Twistor string theory was developed through Witten's search for a space which had the same symmetries as AdS5xS5. Now, AdS5xS5 has a superconformal symmetry group, so I'll first describe what that means.

In post #5 (appendix), I showed how the Poincare group (which consists of Lorentz transformations and translations) can be described by giving its infinitesimal generators and their relations (in other words by giving its Lie algebra). The conformal group in 4 dimensions is an even larger set of symmetries than the Poincare group. The Poincare group has Lorentz boosts xμ->Λμνxν (6 parameters) and translations xμ->xμ + aμ (4 parameters). Additionally, the conformal group has dilatations xμ->λxμ (1 parameter) and special conformal transformations xμ->(xμ-x2aμ)/(1-2aμxμ+a2x2) (4 parameters). So the conformal group of 4 dimensional spacetime is a 15 - parameter object.

Whereas the Poincare transformations preserve the Minkowski metric η'μν = ημν, the conformal transformations only preserve the metric up to multiplication by a scale factor, i.e. under a conformal transformation we have η'μν = Ω(x)ημν for some scalar function Ω(x).
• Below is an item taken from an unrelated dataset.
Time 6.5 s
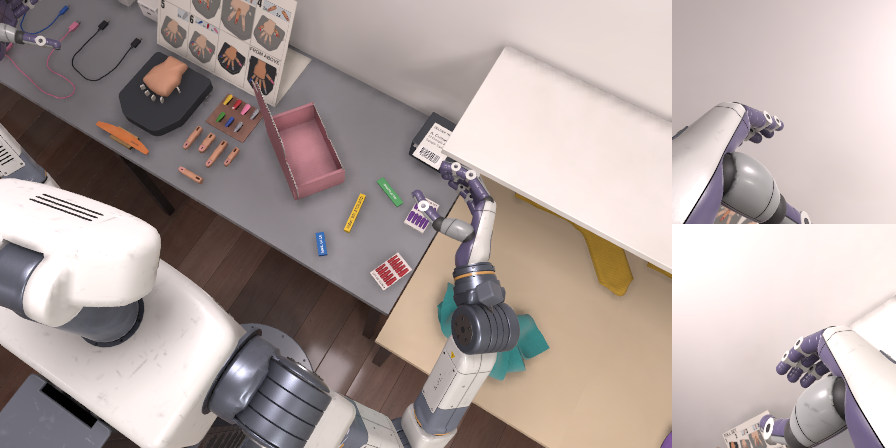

The Poincare group actions are obtained by exponentiating the actions of the generators. As I mentioned in post #5, the generators of the Poincare group satisfy the Lie algebra relations

[Jμν, Jλσ] = i(Jλνημσ - Jσνημλ - Jμληνσ + Jμσηνλ )
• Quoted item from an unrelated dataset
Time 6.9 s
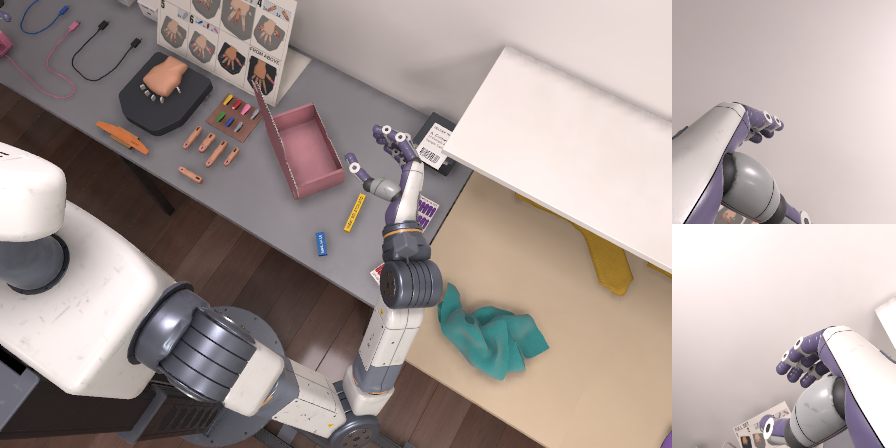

[Pμ, Jλσ] = i(Pλημσ - Pσημλ)

[Pμ, Pν] = 0

If we look at a particular representation of this Lie algebra, namely where the generators are acting on (wave) functions on Minkowski space (typically these are complex square integrable functions Ψ∈L2(M) ) then we can represent a generator, Pμ, of infinitesimal translations by Pμ = i∂μ (here ∂μ is short for ∂/∂xμ). A finite translation by a constant vector aμ is representable by a unitary operator U(a). U(a) is given in terms of the infinitesimal translation operator by U(a) = exp(iaνPν). Applying it to the coordinates on Minkowski space, we can obtain

U-1(a)xμU(a) = xμ + aμ

i.e. we get a finite translation, as required.
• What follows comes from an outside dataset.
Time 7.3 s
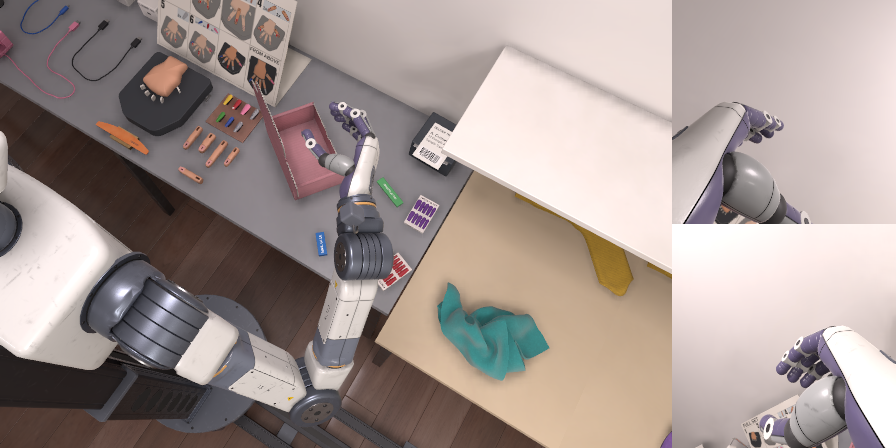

In the same way, we can define unitary operators that implement finite conformal transformations, such as the dilatations for example:

D = xμPμ

U(c) = exp(icD)

U-1(c)xμU(c) = e-cxμ

Similarly, the special conformal transformations have generators Kμ = -2xμD + x2Pμ+2SμνPν

You got yourself some more generators, first thing you do - write down the commutation relations:

[Jμν, Kλ] = i(ηλμKν - ηλνKμ )

[Jμν, D] = 0

[D, Pμ] = -iPμ [D, Kμ] = iKμ

[Kμ,Kν] =0

[Kμ,Pν] = 2iημνD + 2iJμν

In fact that it can be shown that this, the Lie algebra of the conformal group, is isomorphic to the Lie algebra of SO(2,4), which is the "Lorentz" group of a 6 dimensional space with metric ++----, i.e. two time and four space dimensions.

What if our model is supersymmetric as well as being conformally invariant ? Recall that supersymmetric means that we have supercharges QA, QbarB' (this is for 𝒩=1. (For 𝒩 > 1, we'd have an extra index on the Q's labelling which supercharge we were talking about). These supercharges are infinitesimal operators acting on superspace (post #6). Also note that the spinors QA, QbarB' are spacetime spinors, not worldsheet spinors that I talked about in post #10, and I'm using Penrose-style spinor indices - A and A' rather than α and α. (the dot should be directly over the alpha, but I can't do this) that appears in much of the literature.

The actions of the supercharge QA and the special conformal symmetry generator Kμ don't commute, and we give the notation S to their commutator:

SA = -i/2[KAA', QbarA']; SbarA' = -i/2[KA'A, QA]

Quick note on notation: the special conformal generator has a vector index - it's Kμ, but recall in post #3 I described how you can replace a vector with a pair of spinor indices, one primed and one unprimed. This is what we've done here.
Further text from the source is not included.